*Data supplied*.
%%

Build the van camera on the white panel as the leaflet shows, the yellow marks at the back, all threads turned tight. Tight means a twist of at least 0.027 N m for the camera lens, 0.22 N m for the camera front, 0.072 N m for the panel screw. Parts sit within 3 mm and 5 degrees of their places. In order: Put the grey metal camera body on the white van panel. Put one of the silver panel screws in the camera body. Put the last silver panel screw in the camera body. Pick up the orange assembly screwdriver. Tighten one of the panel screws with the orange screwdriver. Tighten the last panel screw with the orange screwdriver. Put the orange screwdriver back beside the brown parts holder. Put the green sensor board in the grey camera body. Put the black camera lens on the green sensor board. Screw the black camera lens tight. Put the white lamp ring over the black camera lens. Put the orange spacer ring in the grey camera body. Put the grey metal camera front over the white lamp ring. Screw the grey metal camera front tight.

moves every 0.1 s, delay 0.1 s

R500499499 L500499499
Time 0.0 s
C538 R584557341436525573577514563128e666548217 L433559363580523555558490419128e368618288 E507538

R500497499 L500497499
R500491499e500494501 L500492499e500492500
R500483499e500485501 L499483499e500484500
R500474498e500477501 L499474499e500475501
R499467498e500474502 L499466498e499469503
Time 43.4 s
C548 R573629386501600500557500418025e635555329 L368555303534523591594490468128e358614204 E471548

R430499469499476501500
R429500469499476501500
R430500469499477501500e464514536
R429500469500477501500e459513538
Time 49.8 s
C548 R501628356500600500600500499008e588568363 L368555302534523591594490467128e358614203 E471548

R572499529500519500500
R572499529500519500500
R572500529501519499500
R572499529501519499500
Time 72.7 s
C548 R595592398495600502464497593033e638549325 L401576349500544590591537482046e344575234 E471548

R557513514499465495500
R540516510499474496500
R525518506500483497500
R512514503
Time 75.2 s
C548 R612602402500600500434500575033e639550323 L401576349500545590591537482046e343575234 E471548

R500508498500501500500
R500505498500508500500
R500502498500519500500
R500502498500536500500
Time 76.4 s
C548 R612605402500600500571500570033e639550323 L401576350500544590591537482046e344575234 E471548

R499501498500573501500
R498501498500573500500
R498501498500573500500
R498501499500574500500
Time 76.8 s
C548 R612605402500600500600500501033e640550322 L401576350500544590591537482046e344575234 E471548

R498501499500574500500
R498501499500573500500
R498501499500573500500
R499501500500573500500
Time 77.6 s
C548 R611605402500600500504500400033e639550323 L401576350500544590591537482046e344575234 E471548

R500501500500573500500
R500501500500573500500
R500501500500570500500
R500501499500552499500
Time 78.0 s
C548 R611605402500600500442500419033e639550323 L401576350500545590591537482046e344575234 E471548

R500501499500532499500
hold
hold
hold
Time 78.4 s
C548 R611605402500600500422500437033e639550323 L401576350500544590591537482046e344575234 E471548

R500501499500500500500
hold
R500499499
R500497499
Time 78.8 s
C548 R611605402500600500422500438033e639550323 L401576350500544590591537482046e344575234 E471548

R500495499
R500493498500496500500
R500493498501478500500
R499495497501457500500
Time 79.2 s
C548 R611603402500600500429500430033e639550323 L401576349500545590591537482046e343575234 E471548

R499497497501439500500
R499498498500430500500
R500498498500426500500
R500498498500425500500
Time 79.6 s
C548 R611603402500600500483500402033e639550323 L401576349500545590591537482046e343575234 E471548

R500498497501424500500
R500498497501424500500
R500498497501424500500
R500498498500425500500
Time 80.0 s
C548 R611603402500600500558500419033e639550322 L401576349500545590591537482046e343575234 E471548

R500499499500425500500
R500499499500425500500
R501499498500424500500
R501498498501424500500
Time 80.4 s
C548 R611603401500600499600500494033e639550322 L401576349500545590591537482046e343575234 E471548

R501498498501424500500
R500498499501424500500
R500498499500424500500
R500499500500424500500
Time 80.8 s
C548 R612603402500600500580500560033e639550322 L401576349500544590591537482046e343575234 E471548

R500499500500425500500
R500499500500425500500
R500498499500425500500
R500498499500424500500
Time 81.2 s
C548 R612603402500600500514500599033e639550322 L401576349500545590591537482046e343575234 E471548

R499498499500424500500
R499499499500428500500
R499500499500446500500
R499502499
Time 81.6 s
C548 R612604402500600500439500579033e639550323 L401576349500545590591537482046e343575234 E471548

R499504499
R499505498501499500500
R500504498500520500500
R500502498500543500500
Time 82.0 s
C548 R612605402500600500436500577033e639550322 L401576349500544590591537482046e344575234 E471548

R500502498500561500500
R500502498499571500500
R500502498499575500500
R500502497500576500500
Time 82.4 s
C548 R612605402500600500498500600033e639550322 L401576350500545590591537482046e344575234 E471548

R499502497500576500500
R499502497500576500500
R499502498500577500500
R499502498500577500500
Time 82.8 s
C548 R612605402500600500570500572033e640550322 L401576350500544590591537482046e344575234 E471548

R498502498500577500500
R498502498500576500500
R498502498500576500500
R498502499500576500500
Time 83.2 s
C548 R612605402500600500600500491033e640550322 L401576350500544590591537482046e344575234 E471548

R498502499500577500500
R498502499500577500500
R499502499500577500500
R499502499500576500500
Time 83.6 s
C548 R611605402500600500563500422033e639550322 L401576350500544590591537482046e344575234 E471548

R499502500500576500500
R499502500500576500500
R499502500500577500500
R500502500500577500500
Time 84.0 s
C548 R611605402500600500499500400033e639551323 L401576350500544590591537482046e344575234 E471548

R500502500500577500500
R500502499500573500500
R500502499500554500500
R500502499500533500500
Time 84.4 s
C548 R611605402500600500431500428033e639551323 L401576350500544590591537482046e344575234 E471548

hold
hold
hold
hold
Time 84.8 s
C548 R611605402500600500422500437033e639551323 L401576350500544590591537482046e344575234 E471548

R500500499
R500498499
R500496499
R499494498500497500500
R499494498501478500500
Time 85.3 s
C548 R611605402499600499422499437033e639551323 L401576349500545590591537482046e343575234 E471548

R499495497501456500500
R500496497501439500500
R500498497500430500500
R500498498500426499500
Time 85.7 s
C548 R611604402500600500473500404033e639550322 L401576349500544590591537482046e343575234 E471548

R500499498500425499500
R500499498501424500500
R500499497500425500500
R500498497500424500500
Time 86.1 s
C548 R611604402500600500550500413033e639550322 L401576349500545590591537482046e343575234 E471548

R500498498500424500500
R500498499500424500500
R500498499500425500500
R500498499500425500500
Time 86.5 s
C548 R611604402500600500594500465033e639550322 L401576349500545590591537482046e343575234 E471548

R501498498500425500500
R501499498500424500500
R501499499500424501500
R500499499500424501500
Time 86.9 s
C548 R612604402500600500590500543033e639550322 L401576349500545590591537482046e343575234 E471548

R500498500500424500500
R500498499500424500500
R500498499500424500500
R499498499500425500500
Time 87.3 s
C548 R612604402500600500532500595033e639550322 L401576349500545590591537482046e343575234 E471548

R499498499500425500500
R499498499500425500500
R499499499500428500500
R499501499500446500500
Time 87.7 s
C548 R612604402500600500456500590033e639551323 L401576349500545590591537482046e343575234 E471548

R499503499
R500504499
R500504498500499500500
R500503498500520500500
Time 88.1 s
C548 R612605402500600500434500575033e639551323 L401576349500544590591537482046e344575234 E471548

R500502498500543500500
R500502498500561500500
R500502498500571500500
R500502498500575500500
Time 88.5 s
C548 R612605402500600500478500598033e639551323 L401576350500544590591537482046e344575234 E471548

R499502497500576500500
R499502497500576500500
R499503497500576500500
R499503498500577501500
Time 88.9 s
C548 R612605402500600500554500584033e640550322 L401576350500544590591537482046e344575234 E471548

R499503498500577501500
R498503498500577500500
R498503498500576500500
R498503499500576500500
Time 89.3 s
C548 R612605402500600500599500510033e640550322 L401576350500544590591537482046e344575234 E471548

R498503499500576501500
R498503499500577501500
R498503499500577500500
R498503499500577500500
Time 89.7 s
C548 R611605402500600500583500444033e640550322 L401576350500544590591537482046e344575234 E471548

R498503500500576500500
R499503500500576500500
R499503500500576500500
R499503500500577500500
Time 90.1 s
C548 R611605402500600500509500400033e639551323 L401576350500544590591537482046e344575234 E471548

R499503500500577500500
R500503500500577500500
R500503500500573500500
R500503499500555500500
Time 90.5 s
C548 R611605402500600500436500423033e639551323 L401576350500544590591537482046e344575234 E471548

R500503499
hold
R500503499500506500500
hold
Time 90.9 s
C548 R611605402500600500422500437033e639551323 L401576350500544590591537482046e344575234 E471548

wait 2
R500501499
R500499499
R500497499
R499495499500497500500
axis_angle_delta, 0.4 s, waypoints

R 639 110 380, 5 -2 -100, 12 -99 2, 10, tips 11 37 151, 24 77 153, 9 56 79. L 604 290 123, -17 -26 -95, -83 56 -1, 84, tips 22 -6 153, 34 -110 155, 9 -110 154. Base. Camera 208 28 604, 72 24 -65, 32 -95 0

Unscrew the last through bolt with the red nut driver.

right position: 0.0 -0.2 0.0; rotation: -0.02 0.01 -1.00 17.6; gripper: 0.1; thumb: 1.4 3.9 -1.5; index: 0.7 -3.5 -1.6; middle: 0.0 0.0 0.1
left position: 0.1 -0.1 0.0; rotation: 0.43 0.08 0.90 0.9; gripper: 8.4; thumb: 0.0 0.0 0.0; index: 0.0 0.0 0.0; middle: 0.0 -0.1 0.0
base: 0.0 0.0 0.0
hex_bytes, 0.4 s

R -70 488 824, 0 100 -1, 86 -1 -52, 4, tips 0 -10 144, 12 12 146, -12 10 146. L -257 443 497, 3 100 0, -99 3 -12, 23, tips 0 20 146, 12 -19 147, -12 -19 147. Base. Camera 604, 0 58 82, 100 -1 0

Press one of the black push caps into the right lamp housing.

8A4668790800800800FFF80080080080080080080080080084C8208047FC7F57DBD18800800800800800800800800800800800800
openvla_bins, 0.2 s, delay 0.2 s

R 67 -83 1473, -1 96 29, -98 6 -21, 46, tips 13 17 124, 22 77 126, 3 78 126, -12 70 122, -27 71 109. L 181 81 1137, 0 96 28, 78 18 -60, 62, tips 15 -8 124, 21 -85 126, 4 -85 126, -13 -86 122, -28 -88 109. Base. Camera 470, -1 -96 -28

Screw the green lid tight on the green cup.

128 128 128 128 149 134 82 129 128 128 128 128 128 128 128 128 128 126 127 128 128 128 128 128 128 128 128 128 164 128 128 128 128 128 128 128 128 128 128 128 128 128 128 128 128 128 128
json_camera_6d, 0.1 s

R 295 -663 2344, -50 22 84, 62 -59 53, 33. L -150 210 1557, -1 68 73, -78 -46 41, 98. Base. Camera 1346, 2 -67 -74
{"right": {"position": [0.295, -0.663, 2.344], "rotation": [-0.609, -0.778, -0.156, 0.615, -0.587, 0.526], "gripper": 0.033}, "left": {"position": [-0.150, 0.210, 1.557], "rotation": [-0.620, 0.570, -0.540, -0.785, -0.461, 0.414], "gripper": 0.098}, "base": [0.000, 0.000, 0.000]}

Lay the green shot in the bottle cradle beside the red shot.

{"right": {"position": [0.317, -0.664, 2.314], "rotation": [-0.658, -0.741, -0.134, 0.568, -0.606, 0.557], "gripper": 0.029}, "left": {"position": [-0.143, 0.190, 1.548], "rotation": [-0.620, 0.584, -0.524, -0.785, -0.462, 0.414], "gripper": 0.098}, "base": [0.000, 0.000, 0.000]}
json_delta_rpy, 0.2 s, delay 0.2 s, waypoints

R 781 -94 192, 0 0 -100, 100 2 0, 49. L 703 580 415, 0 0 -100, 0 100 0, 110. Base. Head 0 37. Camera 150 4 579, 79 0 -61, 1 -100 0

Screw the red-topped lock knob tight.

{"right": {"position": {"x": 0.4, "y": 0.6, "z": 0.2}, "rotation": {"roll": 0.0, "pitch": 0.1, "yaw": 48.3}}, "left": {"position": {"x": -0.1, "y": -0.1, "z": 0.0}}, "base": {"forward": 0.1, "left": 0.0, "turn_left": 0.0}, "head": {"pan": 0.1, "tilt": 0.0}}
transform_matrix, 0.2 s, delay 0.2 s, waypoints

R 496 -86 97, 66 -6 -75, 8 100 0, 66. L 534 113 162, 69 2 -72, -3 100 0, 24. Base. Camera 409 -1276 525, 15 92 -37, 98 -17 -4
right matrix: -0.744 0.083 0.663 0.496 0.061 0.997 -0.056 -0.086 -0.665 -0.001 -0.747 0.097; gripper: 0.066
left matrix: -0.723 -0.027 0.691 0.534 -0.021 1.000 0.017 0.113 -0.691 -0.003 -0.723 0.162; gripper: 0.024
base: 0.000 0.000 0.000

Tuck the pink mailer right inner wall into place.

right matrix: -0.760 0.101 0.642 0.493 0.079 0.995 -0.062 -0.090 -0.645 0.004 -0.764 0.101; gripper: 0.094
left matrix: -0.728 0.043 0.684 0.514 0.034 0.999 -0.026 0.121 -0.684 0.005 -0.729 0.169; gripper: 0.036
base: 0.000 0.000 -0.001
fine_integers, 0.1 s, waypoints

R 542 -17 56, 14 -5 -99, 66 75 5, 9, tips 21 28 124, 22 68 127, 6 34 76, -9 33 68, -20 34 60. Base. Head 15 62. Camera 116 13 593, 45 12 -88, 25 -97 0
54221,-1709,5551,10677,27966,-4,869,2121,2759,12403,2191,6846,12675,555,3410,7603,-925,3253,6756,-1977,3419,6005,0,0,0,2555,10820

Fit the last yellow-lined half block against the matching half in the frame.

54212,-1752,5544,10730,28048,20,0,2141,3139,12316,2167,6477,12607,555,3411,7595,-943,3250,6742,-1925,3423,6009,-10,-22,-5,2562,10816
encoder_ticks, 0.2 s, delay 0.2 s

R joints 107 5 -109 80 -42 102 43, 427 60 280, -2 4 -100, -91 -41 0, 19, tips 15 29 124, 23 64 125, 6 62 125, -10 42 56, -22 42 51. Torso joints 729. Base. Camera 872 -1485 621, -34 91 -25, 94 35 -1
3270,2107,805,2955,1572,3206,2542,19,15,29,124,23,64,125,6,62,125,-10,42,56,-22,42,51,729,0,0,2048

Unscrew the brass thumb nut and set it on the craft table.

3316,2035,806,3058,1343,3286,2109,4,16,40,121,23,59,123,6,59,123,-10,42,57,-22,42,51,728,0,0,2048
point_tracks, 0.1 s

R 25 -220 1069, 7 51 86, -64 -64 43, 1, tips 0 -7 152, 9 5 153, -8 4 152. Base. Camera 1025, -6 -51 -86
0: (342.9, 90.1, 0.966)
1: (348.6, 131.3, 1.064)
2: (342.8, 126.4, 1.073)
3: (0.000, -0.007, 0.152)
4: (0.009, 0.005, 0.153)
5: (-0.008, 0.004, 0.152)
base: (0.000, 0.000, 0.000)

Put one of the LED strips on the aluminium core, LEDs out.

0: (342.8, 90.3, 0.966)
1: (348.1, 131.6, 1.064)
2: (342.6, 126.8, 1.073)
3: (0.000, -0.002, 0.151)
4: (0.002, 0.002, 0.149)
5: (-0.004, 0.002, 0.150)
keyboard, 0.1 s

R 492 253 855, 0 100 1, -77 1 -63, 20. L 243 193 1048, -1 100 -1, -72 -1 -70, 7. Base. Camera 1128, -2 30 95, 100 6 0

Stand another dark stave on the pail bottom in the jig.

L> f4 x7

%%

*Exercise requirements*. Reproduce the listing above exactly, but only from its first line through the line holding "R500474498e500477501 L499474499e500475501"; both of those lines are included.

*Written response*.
Build the van camera on the white panel as the leaflet shows, the yellow marks at the back, all threads turned tight. Tight means a twist of at least 0.027 N m for the camera lens, 0.22 N m for the camera front, 0.072 N m for the panel screw. Parts sit within 3 mm and 5 degrees of their places. In order: Put the grey metal camera body on the white van panel. Put one of the silver panel screws in the camera body. Put the last silver panel screw in the camera body. Pick up the orange assembly screwdriver. Tighten one of the panel screws with the orange screwdriver. Tighten the last panel screw with the orange screwdriver. Put the orange screwdriver back beside the brown parts holder. Put the green sensor board in the grey camera body. Put the black camera lens on the green sensor board. Screw the black camera lens tight. Put the white lamp ring over the black camera lens. Put the orange spacer ring in the grey camera body. Put the grey metal camera front over the white lamp ring. Screw the grey metal camera front tight.

moves every 0.1 s, delay 0.1 s

R500499499 L500499499
Time 0.0 s
C538 R584557341436525573577514563128e666548217 L433559363580523555558490419128e368618288 E507538

R500497499 L500497499
R500491499e500494501 L500492499e500492500
R500483499e500485501 L499483499e500484500
R500474498e500477501 L499474499e500475501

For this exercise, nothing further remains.